Responsabilité d'un opérateur spatial pour les dommages causés aux tiers, au sol ou en orbite, par son objet spatial.
La responsabilité envers les tiers dans le domaine spatial couvre les dommages qu'un objet spatial peut causer à des tiers, qu'il s'agisse de dommages au sol lors d'une retombée, de dommages à un aéronef, ou de collisions avec d'autres satellites en orbite. Ce risque s'inscrit dans un cadre juridique international particulier, fondé sur la Convention sur la responsabilité de 1972, qui institue la responsabilité des États de lancement. En pratique, les États imposent aux opérateurs privés de souscrire une assurance de responsabilité couvrant ces dommages, comme condition d'autorisation de leurs activités. La multiplication des satellites et des débris accroît le risque de collision en orbite et donc l'exposition de responsabilité, dans un environnement où l'établissement de la causalité et l'imputation d'un dommage sont techniquement et juridiquement complexes.
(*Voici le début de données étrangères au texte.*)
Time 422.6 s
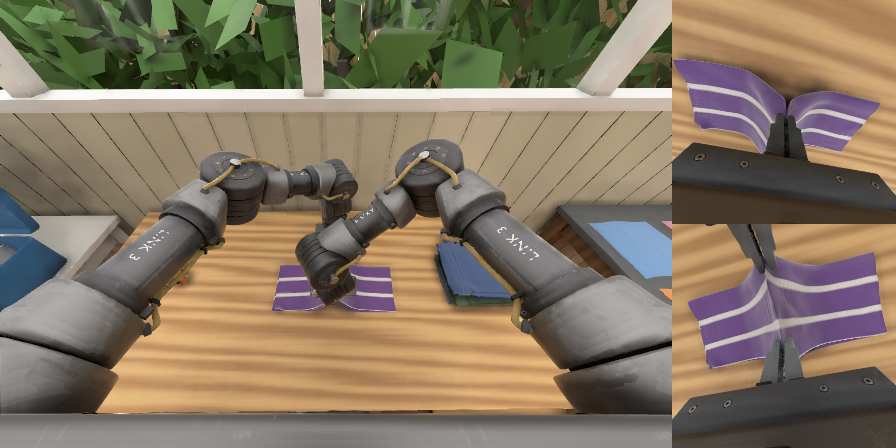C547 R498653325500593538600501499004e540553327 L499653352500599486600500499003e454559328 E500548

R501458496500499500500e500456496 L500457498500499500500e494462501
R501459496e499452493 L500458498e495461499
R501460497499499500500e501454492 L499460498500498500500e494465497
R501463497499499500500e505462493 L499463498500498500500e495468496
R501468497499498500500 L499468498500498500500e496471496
Pour l'assurance, la responsabilité spatiale envers les tiers est un risque de long terme, encore peu sinistré mais à potentiel de gravité croissant, qui croise le droit international public, le droit national des autorisations et l'évolution de la congestion orbitale.
Un opérateur dont le satellite percute un satellite tiers en orbite peut voir sa responsabilité engagée, l'État de lancement étant tenu en vertu de la convention de 1972.